『あんぱん』上司役に『プリキュア』犬役も 津田健次郎、2つの“朝”の顔として存在感

 また、このキャスティング自体に、少しだけ遊び心が感じられるのも面白い。『キミとアイドルプリキュア♪』には、主人公・咲良うたの父親である咲良和というキャラクターが登場するのだが、そのビジュアルがどこか津田健次郎本人に似ていると、放送直後からSNSを中心に話題を呼んだ。きっちりと整えられた髭、長めの前髪を流したヘアスタイル、スラリとした体格が津田の実在のイメージと絶妙に重なっていたのである。あえて見た目そっくりの父ではなく、主人公の飼い犬の声を津田が担当するという構図には、パブリックイメージを逆手に取ったちょっとしたジョークのような軽やかさがある。クールで知的なイメージが定着している津田が、まっすぐな「ワン!」や甘えた「クーン」で場面を彩ること自体が、どこか愛らしく、親しみを感じさせる。彼が持つ表現者としての柔軟さと遊び心が、こうした仕掛けの中でも自然に発揮されているのだろう。

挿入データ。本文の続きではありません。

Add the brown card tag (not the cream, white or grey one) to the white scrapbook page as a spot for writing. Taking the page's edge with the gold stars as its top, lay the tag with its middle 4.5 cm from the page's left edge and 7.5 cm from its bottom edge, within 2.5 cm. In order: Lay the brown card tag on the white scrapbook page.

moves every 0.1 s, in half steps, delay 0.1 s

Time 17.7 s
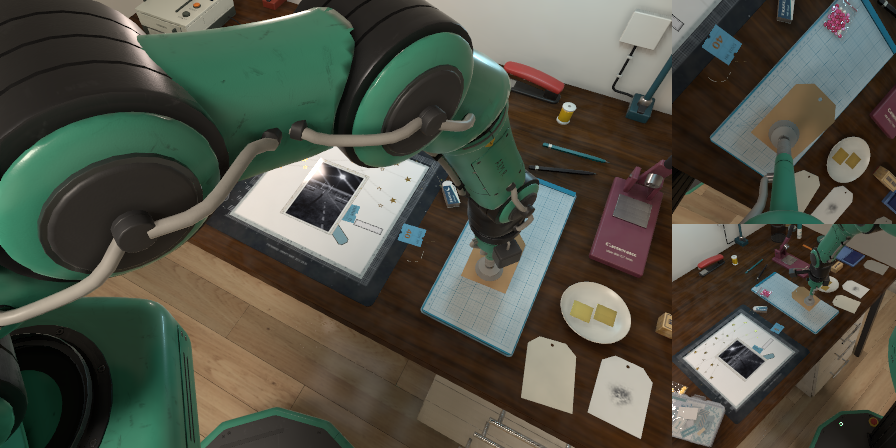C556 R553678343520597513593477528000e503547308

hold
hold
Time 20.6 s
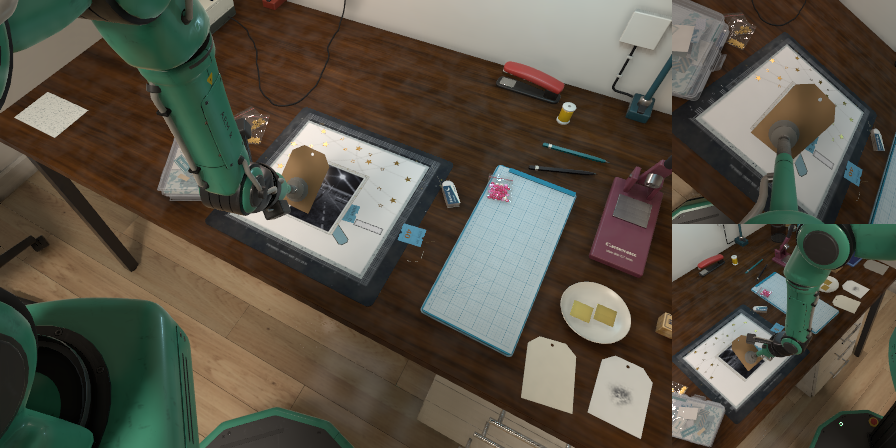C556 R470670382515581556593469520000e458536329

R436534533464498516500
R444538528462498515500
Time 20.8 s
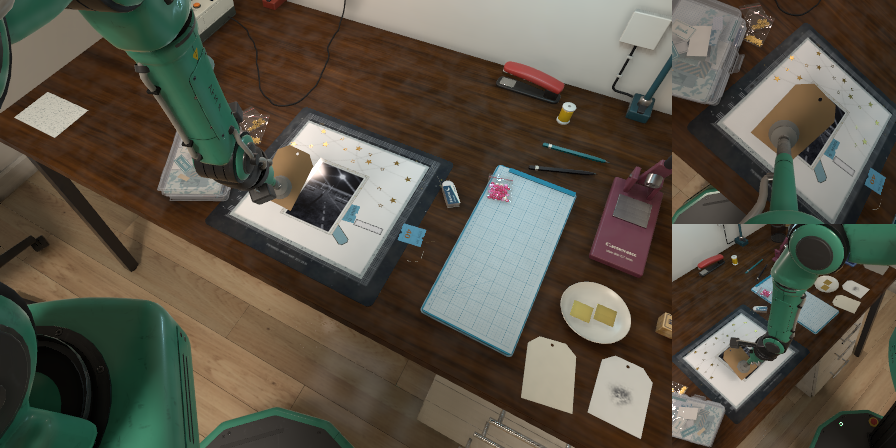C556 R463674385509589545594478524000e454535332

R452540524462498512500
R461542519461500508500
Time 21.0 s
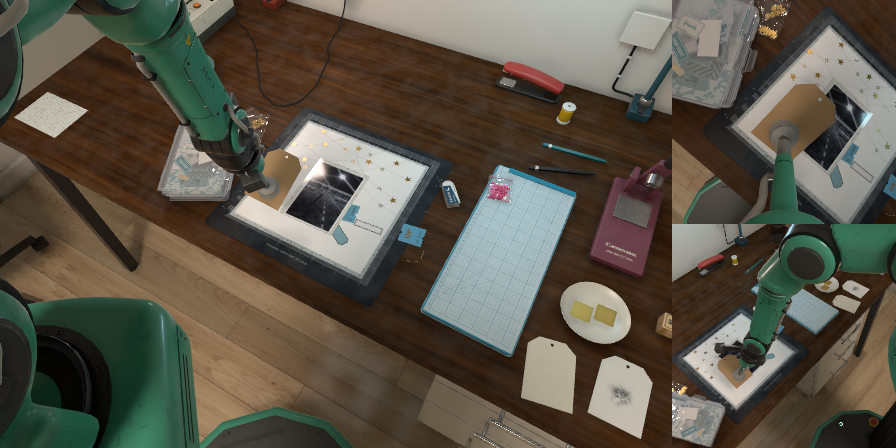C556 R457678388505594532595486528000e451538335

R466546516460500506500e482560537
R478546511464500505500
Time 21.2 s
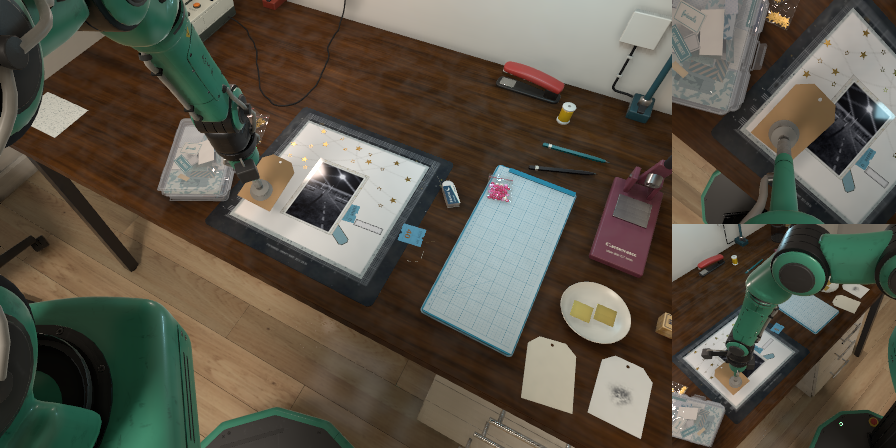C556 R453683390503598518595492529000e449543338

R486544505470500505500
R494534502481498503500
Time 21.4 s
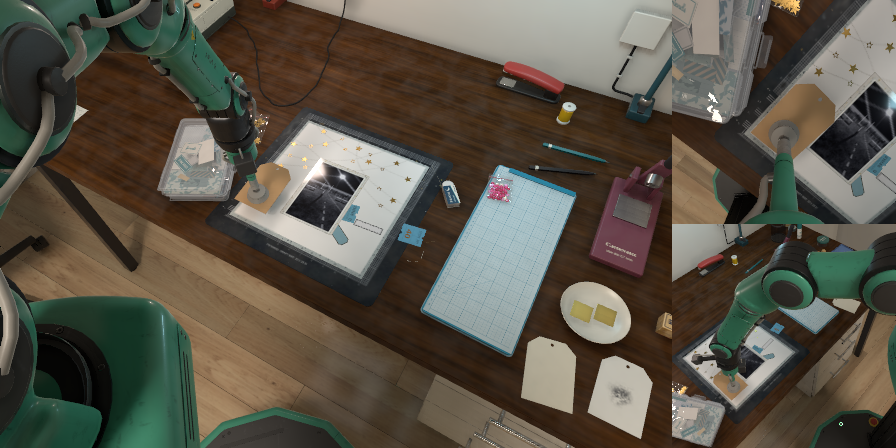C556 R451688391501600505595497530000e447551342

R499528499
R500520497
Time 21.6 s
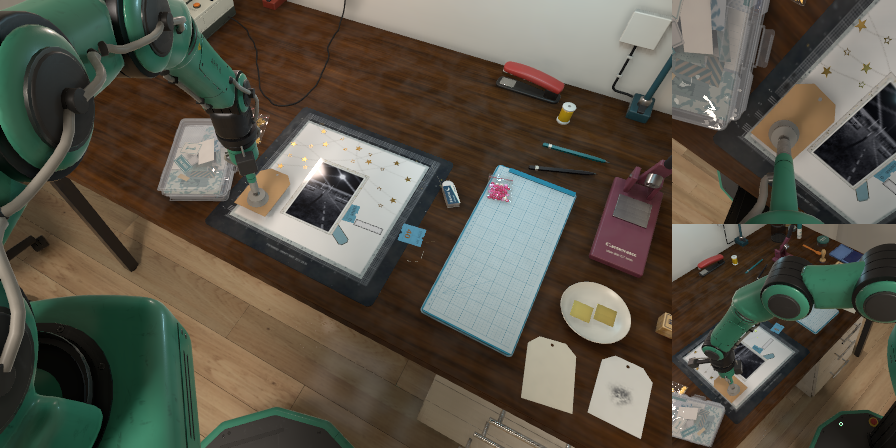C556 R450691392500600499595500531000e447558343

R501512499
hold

 ここ数年の津田は、声優として確固たる地位を築きながらも、あえてその枠にとどまらず、実写ドラマや映画、さらには舞台やナレーション、CMなど、あらゆる領域で活躍の場を広げてきた。もちろん、そうした柔軟な演技の背景には、声優という仕事に真摯に向き合い続けてきた長い時間がある。デビューから数年は、生活も安定せず、アルバイトと両立しながら地道に声を磨いてきたという。ブレイクのきっかけの一つといえば『テニスの王子様』乾貞治役だが、その後も歩みを止めることなく、努力を重ねてきた。“挑戦をやめない”真摯な姿勢が、役に深みを与えているのだと思う。

 津田健次郎の演技には、派手な仕掛けはない。けれど、その声や立ち姿、そしてどこか飄々としたユーモアの奥に、確かな体温が宿っている。『あんぱん』と『プリキュア』という全く異なる世界で、それぞれに必要とされる理由も、きっとそこにあるのだろう。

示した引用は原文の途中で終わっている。